Si nous les comprenons dans cette perspective, les manifestations de courtoisie telles que la visite du Pape au Phanar et celle de l’Archevêque d’Athènes au Vatican, ignorant les exigences d’une unité dans la foi, ne peuvent aboutir d’une part qu' à créer des impressions trompeuses d’unité et à qu'à éloigner le monde catholique de la tentation de considérer l’Orthodoxie comme l’Église véritable, et d’autre part qu' à émousser la sensibilité dogmatique de nombreux orthodoxes ; pis encore qu'à écarter de l’Orthodoxie certains fidèles pieux, qui s’inquiètent de voir combien tout ceci se trouve à l’opposé de ce que prescrivent les saints Canons, qu'à les inciter à se séparer du corps de l’Église et qu' à favoriser l’apparition possible de nouveaux schismes.
C’est seulement par amour pour notre Orthodoxie, et pour l’unité de notre Église, ne cherchant qu’à écarter l’éventuelle introduction de toute innovation dans la foi orthodoxe, que nous proclamons dans toutes les directions ce qu’avait déjà proclamé le 9/22 avril 1980 la double Synaxe extraordinaire de notre saintre Communauté du Mont Athos :
« Nous croyons que notre sainte Église orthodoxe est l’Église Une, Sainte, Catholique et Apostolique du Christ, qu’elle possède en elle la plénitude de la Grâce et de la Vérité et détient sans interruption la succession apostolique.

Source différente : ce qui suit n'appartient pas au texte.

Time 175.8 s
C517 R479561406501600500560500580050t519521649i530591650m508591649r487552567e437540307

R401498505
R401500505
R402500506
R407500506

« À l’opposé, les “Églises” et les “Confessions” de l’Occident, qui ont dénaturé sur un certain nombre de points la foi de l’Évangile, des Apôtres et des Pères, sont privées de la Sanctification par la Grâce, des saints Mystères et de la succession apostolique…
« Dans la mesure où il vise à les informer sur la Foi orthodoxe en sorte que lorsqu’ils deviennent capables de recevoir l’illumination divine leurs yeux s’ouvrent pour qu’ils puissent revenir à la foi orthodoxe, le dialogue avec les hétérodoxes n’est pas condamnable.
« Mais il est tout à fait impossible que le dialogue théologique s’accompagne de prières communes, de concélébrations de la Liturgie et de réunions de prières des deux parties et d’autres activités visant à créer l’impression que notre Église orthodoxe reconnaîtrait l’Église catholique comme une Église au plein sens du mot et le Pape comme l’évêque canonique de Rome. De telles activités induisent en erreur tant les fidèles orthodoxes que les catholiques-romains, en leur donnant une fausse impression sur ce que l’Orthodoxie pense d’eux…
« Par la Grâce de Dieu la Sainte Montagne, comme le peupe orthodoxe du Seigneur restent fidèles à la foi des saints Apôtres et des saints Pères, et aussi à l’amour dû aux hétérodoxes qui sont surtout aidés quand les orthodoxes, fermes dans leur position, mettent en exergue l’étendue de leur maladie spirituelle [la maladie des hétérodoxes] et la façon dont ils peuvent en être guéris.
« Les tentatives d’union avortées du passé nous enseignent que pour une union permanente conforme à la volonté de Dieu, dans la Vérité de l’Eglise, il est requis au préalable un type de préparation et de cheminement différent de ceux qui furent suivis dans le passé et sont suivis jusqu’à nos jours »
Par tous les Représentants et Supérieurs de l’Assemblée commune des vingt Monastères Sacrés de la Sainte Montagne de l’Athos.